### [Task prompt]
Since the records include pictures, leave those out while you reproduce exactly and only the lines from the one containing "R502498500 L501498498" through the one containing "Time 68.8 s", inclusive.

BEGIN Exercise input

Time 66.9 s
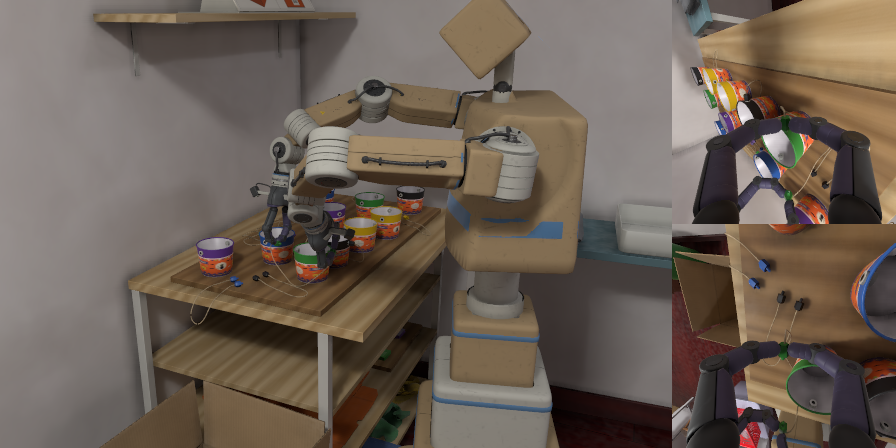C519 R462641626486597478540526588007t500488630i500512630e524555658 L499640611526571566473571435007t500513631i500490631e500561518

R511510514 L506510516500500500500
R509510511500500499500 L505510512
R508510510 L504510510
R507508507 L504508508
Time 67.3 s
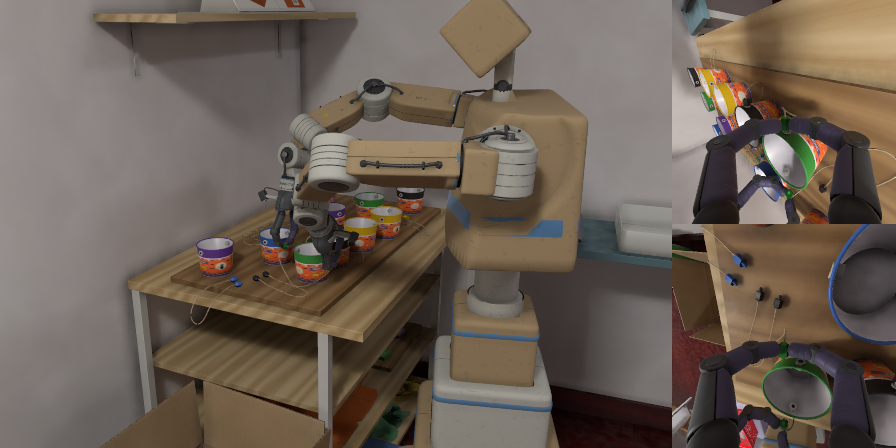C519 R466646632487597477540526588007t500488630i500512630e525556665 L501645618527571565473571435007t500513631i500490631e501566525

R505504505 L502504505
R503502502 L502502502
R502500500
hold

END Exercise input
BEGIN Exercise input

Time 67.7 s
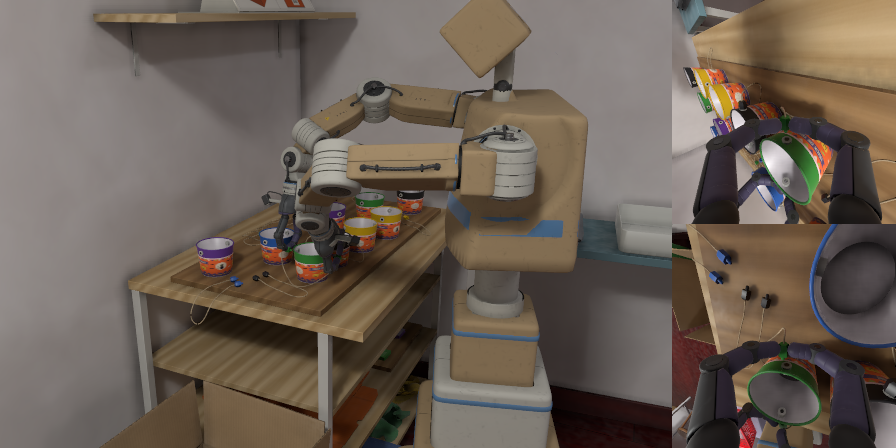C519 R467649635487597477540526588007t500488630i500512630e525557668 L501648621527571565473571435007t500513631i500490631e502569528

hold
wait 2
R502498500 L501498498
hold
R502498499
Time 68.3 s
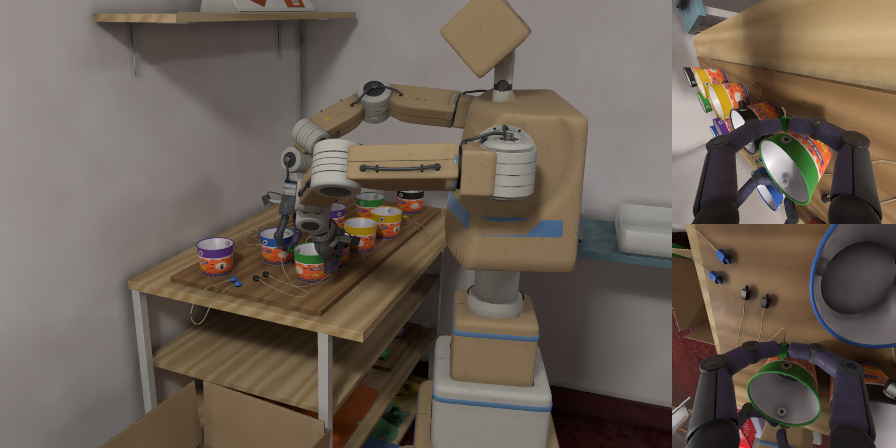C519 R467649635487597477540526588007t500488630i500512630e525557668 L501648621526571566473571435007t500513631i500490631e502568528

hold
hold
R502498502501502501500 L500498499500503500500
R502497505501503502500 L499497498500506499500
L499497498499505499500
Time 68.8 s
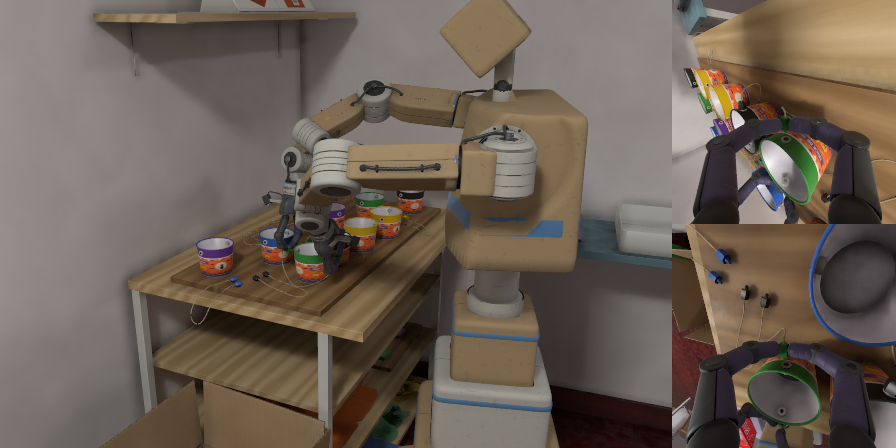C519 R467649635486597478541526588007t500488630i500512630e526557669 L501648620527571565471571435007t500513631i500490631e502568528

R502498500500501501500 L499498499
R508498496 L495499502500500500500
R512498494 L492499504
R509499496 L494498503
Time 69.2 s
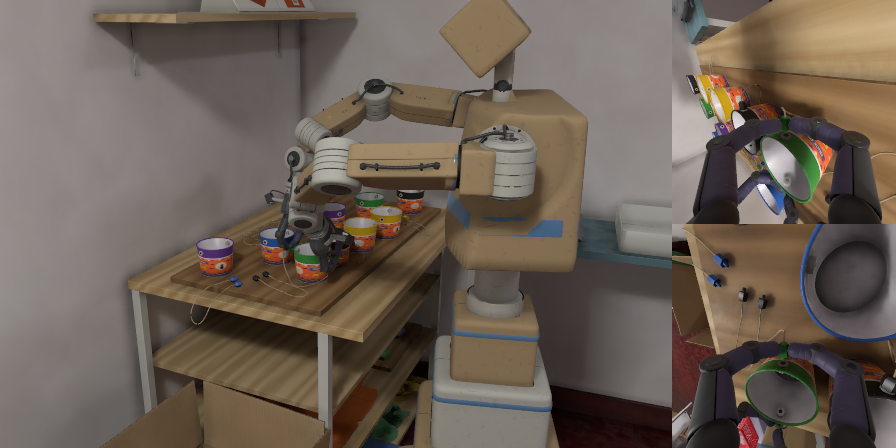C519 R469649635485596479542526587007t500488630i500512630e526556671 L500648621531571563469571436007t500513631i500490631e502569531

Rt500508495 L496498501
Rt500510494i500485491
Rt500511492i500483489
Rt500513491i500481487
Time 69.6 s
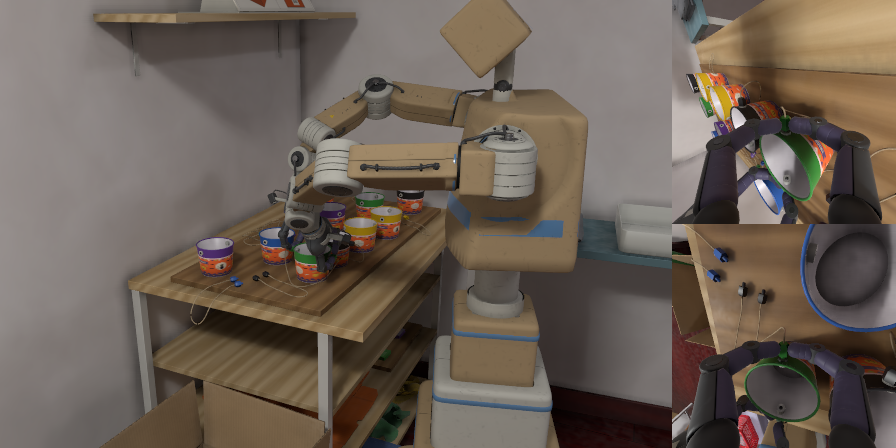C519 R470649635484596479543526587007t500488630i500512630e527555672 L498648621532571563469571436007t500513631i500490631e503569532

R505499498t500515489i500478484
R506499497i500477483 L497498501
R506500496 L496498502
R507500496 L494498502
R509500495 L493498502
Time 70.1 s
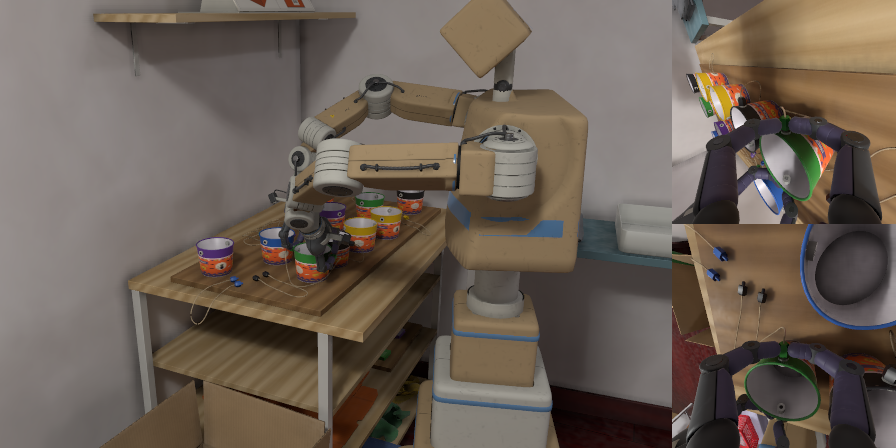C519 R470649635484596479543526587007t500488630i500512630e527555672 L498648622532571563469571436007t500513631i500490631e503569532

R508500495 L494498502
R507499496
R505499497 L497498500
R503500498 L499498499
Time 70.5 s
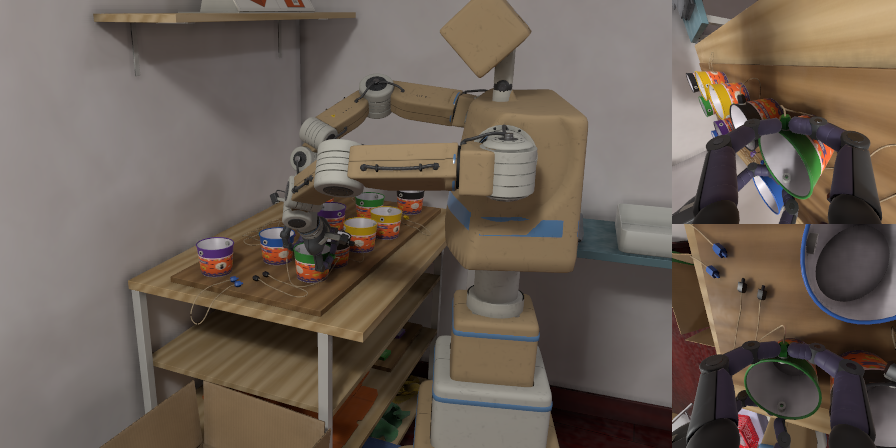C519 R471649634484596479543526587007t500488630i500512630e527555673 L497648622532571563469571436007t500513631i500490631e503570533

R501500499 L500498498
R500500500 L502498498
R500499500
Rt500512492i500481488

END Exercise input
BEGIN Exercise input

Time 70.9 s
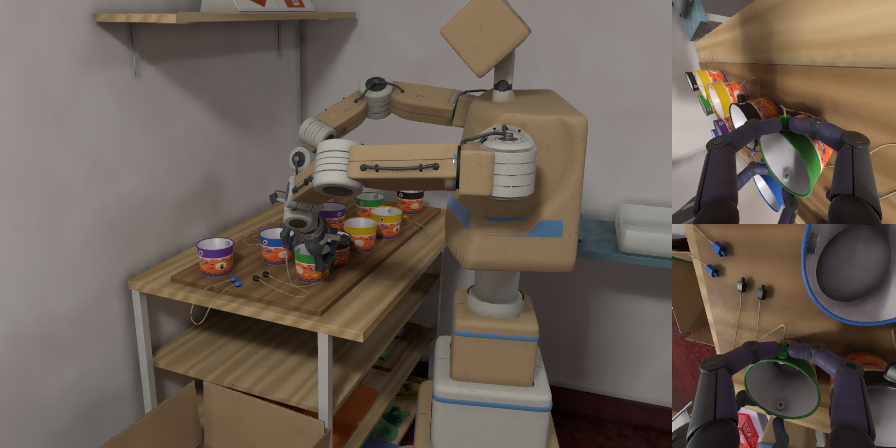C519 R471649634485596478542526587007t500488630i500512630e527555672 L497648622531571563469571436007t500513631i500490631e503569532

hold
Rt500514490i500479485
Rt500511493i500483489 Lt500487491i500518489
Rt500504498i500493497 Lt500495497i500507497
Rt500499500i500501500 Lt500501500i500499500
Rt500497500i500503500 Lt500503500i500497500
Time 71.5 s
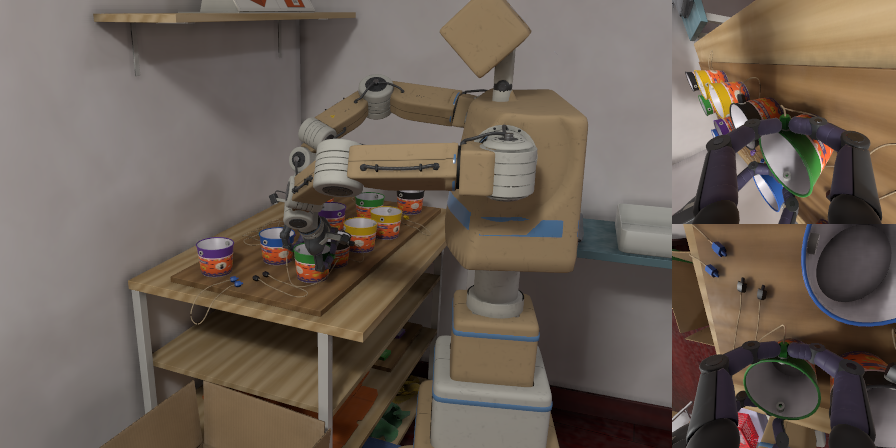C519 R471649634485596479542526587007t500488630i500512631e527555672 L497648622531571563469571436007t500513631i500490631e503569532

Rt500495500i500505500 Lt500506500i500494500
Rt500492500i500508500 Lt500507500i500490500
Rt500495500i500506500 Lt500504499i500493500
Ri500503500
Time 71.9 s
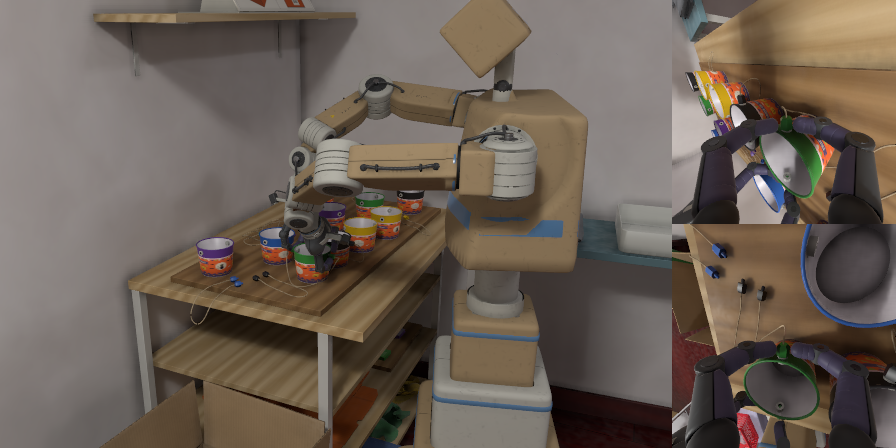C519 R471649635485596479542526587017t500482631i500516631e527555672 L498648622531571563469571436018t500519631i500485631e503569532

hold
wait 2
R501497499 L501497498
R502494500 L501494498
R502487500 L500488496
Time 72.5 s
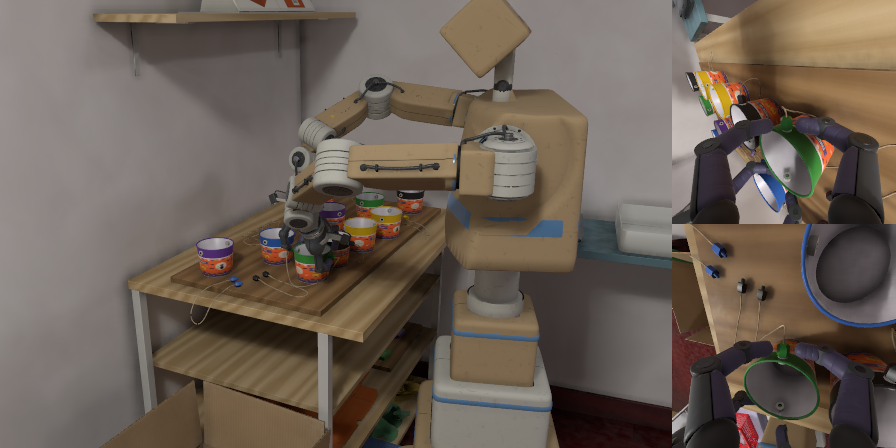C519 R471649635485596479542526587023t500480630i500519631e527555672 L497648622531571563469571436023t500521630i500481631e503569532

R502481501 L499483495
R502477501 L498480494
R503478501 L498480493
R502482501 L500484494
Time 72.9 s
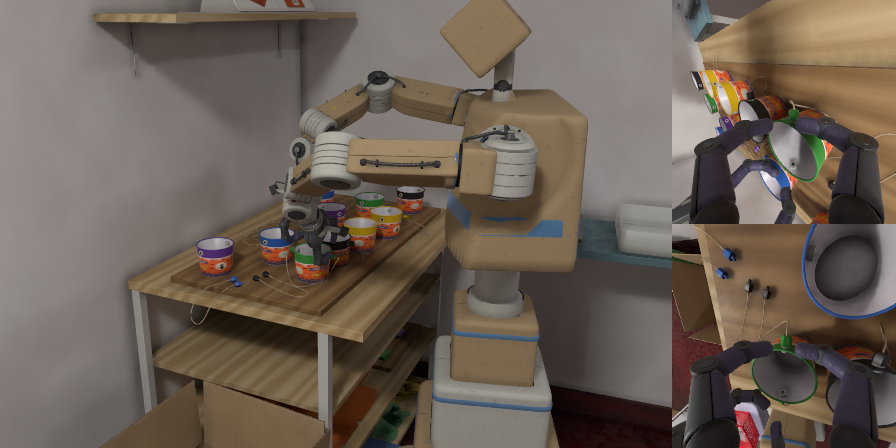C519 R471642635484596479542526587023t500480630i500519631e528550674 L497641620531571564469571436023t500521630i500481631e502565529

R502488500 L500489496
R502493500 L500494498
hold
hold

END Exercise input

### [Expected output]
R502498500 L501498498
hold
R502498499
Time 68.3 s
C519 R467649635487597477540526588007t500488630i500512630e525557668 L501648621526571566473571435007t500513631i500490631e502568528

hold
hold
R502498502501502501500 L500498499500503500500
R502497505501503502500 L499497498500506499500
L499497498499505499500
Time 68.8 s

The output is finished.